En casos así, advierte el abogado, las comunidades autónomas tendrían en su poder la capacidad de imponer multas de hasta 60.000 euros. “Una familia de Galicia no podría tirar las cenizas al mar en el acantilado de su pueblo”. ¿Y en el campo? “Podría sancionarse con una multa de hasta 2.000 euros si se aplica la normativa básica de residuos”, responde el experto en litigios medioambientales.

Zapata coincide en que ser multado por lanzar los restos de una cremación a la naturaleza es improbable, pero plausible. “Si te quieren buscar las cosquillas, te pueden multar por el mismo cauce por el que no puedes tirar una colilla al mar”, remarca.

Por su parte, Mª Ángeles López Lax, abogada ambientalista y fundadora de la Red de Abogados para la Defensa Ambiental, es más optimista y apunta que, si bien se trata de una práctica prohibida, en su opinión el daño es tan aislado que “la actuación carece de entidad para ser sancionada”.

La falta de una legislación clara en este punto contrasta con que cada vez más españoles rechazan ser enterrados y optan por la cremación. En 2019, el 44,54% de los fallecidos fueron cremados, frente al 55,46% que fueron inhumados, lo que supone un incremento de las incineraciones en 3,3 puntos en solo un año, según reporta la Asociación Nacional de Servicios Funerarios. La previsión de este organismo es que, para 2025, un 60% de los españoles prefieran el horno a la tierra.

 

Filón de negocio

El bum crematorio es combustible para el floreciente negocio de los ecofunerales. Cada vez más empresas se encargan del depósito de urnas y cenizas en espacios naturales, con la garantía de hacerlo según los cauces legales. La asturiana Hacia el Mar o la gaditana Cenizas en el Mar, la que se encargó de cumplir la promesa de Axel Sambrano y arrojó los restos de su madre a las profundidades de la bahía de Cádiz, son algunas de las mercantiles especializadas en sepelios marinos.

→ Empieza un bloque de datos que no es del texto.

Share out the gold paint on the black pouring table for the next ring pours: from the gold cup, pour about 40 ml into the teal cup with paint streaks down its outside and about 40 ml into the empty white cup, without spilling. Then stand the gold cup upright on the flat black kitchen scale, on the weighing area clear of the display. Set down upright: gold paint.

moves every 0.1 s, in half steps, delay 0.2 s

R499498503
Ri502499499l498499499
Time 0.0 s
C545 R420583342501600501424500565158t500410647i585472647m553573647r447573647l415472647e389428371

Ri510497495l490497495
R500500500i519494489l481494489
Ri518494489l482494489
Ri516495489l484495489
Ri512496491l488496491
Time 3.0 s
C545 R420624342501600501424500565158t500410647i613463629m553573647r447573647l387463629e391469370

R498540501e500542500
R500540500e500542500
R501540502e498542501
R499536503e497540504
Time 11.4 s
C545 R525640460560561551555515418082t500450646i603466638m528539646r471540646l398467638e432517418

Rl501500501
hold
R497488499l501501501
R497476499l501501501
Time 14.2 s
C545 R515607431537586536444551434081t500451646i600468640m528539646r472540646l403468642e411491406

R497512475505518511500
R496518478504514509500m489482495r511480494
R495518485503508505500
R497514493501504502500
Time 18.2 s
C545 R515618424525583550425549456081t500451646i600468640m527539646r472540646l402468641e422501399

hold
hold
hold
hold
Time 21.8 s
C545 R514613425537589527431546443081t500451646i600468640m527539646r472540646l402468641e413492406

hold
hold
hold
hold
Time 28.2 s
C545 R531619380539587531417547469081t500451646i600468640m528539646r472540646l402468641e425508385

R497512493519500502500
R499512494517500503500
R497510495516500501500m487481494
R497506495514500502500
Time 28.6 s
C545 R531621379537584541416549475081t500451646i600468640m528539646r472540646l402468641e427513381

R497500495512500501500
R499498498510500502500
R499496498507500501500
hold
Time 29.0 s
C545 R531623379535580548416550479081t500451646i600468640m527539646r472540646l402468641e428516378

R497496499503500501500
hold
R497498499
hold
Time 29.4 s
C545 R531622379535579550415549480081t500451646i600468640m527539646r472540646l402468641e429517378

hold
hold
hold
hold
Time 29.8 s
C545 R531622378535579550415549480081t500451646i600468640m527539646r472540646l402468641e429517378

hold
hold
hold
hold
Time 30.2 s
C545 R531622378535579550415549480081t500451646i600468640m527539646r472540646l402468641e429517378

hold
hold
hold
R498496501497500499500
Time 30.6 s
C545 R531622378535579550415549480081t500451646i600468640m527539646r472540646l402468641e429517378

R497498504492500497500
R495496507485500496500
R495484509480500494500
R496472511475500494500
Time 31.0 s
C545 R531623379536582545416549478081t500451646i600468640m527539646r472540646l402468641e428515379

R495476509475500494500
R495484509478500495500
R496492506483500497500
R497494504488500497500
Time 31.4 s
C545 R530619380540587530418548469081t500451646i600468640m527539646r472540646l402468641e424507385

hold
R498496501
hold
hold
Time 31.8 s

En contraste con la actividad privada, donde la regulación brilla por su ausencia, una ley de 2019 recoge los requisitos para ejercer la denominada “actividad económica de colocación de urnas o cenizas funerarias en el mar”. Estas empresas organizan funerales marítimos muy controlados por la administración. Por ejemplo, está prohibido arrojar objetos personales del finado al mar o urnas que no sean biodegradables, es posible arrojar pétalos al agua, pero nunca ramos, coronas o flores con tallo, y la empresa debe contar con un informe de coordenadas que identifique dónde se realizó el depósito.

Las capitanías marítimas vigilan que estas peculiares escapadas sean respetuosas con el medio ambiente. Se trata de una actividad para la que “siempre se autoriza a empresas, no a particulares”, confirman fuentes del Ministerio de Transportes, Movilidad y Agenda Urbana.

Los responsables de la embarcación deben garantizar que en el punto elegido para la despedida “no hay presencia de hábitats o especies protegidas”. La letrada Carmen Gutiérrez Labrador, de la firma jurídica PWACS Gutiérrez Labrador, advierte que celebrar una de estas ceremonias de modo clandestino puede acarrear multas de hasta 240.400 euros.

Cadáveres en el patio

Lo que la ley sí deja claro es que una familia no puede enterrar al abuelo en el jardín. En contraste con las lagunas que pueblan el asunto de las cenizas, la regulación sobre el tratamiento de los cadáveres es clara. “Enterrar un cadáver en un lugar no autorizado es una infracción grave de la Política Sanitaria Mortuoria”, advierte Carmen Gutiérrez Labrador, abogada del despacho Pwacs Gutiérrez Labrador. En el mismo sentido, Mª Ángeles López Lax, presidenta de la Asociación para la Comunicación e Información Medioambiental (ACIMA), subraya que nadie puede enterrar a un familiar en el patio de casa. Tampoco a las mascotas. “Debe hacerse siguiendo las instrucciones legales que dictan las comunidades autónomas y las autoridades competentes, en espacios habilitados para ello”.